Dans un arrêt du 17 novembre 2015, la Cour européenne des droits de l’homme a condamné la Belgique pour avoir détenu une personne souffrant de graves troubles mentaux dans des conditions matérielles et médicales inappropriées. Elle estime que l’intéressée a été soumise à un traitement inhumain et dégradant, contraire à l’article 3 de la Convention.
Plusieurs éléments doivent être pris en compte pour déterminer si la détention d’une personne malade est conforme à l’article 3. Le premier « est l’état de santé de l’intéressé et l’e et des modalités d’exécution de sa détention sur son évolution », rappelle la Cour européenne dans sa décision du 17 novembre. A cet égard, précise-t-elle, une vigilance accrue s’impose en présence de personnes souffrant de troubles mentaux qui, du fait de leur particulière vulnérabilité, peuvent très mal supporter certaines exigences de la vie carcérale. Il faut ensuite examiner « le caractère adéquat ou non des soins et traitements médicaux dispensés en détention ». Enfin, le maintien en prison doit être questionné compte tenu de l’état de santé de la personne concernée. Certes, relève la Cour, « la Convention n’impose aucune“obligation générale” de libérer un détenu pour raison de santé ». Mais elle souligne avoir déjà admis que, « dans des conditions d’une particulière gravité, l’on puisse se trouver en présence de situations où une bonne administration de la justice pénale commande que soient prises des mesures de nature humanitaire ». En l’espèce, le requérant souffrait de troubles mentaux importants qui devaient donc « être pris en considération par les autorités dans le cadre de leurs décisions touchant à son régime pénitentiaire et à son maintien en détention ».

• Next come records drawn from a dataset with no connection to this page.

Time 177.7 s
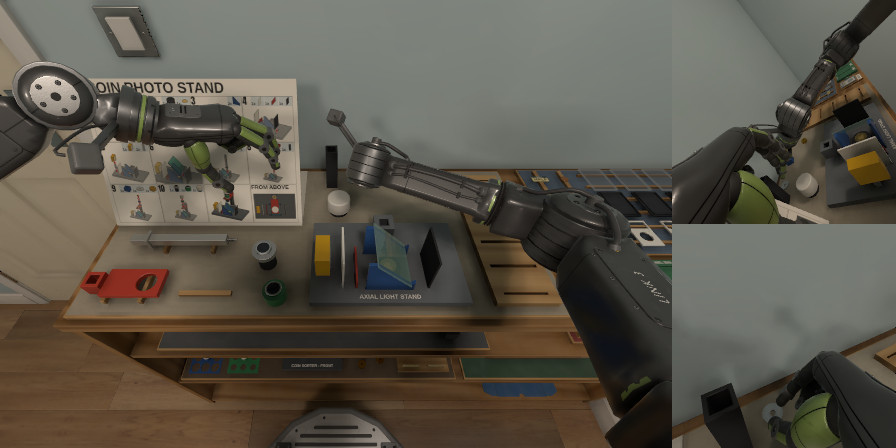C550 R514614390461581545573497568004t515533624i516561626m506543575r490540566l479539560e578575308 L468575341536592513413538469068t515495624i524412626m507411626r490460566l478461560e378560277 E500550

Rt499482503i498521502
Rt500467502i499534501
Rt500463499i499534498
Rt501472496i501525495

Nombreux transferts non-justifiés
La Cour a d’abord examiné le régime de détention particulièrement sévère auquel a été soumis le requérant. Elle estime que la majorité des transferts mis en œuvre n’étaient pas justifiés, ne répondant pas à des nécessités de sécurité. Plusieurs rapports psycho-sociaux et médicaux précisaient en outre que « les changements répétés d’établissement ont eu des conséquences néfastes sur son bien-être psychique ». Ces transferts ont en outre « rendu pendant longtemps quasi impossible la mise en place d’un suivi médical cohérent ». La Cour s’est ensuite intéressée aux nombreuses mesures d’isolement cellulaire imposées au requérant, ainsi qu’à l’application de « tout un arsenal de mesures coercitives », telles que le port de menottes à chaque sortie de cellule, la pratique de fouilles au corps régulières, ainsi que des restrictions apportées aux visites et à l’utilisation du téléphone. Elle signifie « avoir des doutes quant à la nécessité des mesures prises (…) sur une période aussi longue et sur une base systématique ».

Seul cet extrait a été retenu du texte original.